Originally Posted by

**Different** Thanks.

I know this theorem....it looks like we can break this integral (from 0 to infinity) to two from 0 to 1 and from 1 to infinity.

Then I can see how the theorem applies to the second integral. Not 100% sure about the first one though...I think if we assume that f(x) is absolutely integrable on [0,1] then we can apply this theorem to the 1st integral.

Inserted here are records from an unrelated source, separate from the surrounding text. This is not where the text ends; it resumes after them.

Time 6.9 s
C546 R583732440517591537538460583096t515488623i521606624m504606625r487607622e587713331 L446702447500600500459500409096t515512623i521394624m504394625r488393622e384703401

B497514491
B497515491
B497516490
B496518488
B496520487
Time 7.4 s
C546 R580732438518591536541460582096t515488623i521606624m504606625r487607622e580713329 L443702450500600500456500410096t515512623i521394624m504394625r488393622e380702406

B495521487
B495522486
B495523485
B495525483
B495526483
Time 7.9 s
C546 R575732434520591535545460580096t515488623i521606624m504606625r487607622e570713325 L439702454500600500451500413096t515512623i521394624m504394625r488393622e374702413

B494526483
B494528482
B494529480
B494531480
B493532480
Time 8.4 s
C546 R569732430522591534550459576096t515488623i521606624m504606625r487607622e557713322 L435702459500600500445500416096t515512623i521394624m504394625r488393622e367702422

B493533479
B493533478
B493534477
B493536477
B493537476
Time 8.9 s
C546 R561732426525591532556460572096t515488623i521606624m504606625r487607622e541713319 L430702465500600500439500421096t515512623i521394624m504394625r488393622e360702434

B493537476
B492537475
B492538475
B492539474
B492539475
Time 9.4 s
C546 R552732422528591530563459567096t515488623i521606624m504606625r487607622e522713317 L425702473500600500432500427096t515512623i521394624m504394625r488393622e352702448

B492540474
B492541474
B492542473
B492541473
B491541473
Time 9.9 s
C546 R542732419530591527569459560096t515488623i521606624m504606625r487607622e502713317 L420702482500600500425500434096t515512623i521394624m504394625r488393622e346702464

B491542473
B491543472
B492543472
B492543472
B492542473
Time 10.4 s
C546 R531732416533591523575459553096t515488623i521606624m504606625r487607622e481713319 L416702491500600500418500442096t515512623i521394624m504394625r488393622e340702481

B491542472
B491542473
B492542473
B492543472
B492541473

It looked like you were asking for a general theorem, that's why I didn't give the details of how it applies to your situation. Here they are:

First, a remark: your function is actually holomorphic on $\displaystyle \{s|\Re (s) > 0\}$. Like the $\displaystyle \Gamma$ function, which is the usual example.

As I said, you can't prove the domination on the whole $\displaystyle \{s|\Re (s) > 0\}$ at once. So let $\displaystyle 0<a<b$, and we shall prove that the theorem applies on $\displaystyle \{s|a\leq\Re (s)\leq b\}$. Since $\displaystyle a,b$ are arbitrary, this gives the analyticity on $\displaystyle \{s|\Re(s)>0\}$.

Using the hypotheses, there exist $\displaystyle C,M>0$ such that $\displaystyle |f(x)|\leq \frac{C}{x^{b+1}}$ if $\displaystyle x\geq 1$, and $\displaystyle |f(x)|\leq M$ if $\displaystyle 0\leq x\leq 1$.

Now, let's prove the domination. Let $\displaystyle s\in\mathbb{C}$ such that $\displaystyle a\leq\Re(s)\leq b$, and let $\displaystyle x>0$. Recalling that $\displaystyle |x^{s-1}|=x^{\Re(s)-1}$, we have:

$\displaystyle |f(x)x^{s-1}|\leq \left\{\begin{array}{cl} Mx^{a-1} & \mbox{ if }0< x\leq 1\\ \frac{C}{x^{b+1}}x^{b-1}=\frac{C}{x^2}&\mbox{ if }x>1.\end{array}\right.$

and the right-hand side function (which does not depend on $\displaystyle s$) is integrable on $\displaystyle (0,+\infty)$. The previously mentioned theorem may thus be applied. This solves your problem.

---

To TPH: Thanks for the remark about Morera's theorem, it provides a proof for the one I quoted. Indeed, Fubini's theorem applies under the domination hypothesis, and thus justifies the change of integration order: we have, for any rectangle $\displaystyle \Gamma$ in the domain where we apply the theorem,

$\displaystyle \int_0^{\infty} \oint_{\Gamma} |f(x,z)| dz dx \leq \int_0^{\infty} \oint_{\Gamma} \phi(x) dz dx $ $\displaystyle = |\Gamma| \int_0^\infty \phi(x) dx <\infty$,

where $\displaystyle |\Gamma|$ is the length of the rectangle $\displaystyle \Gamma$.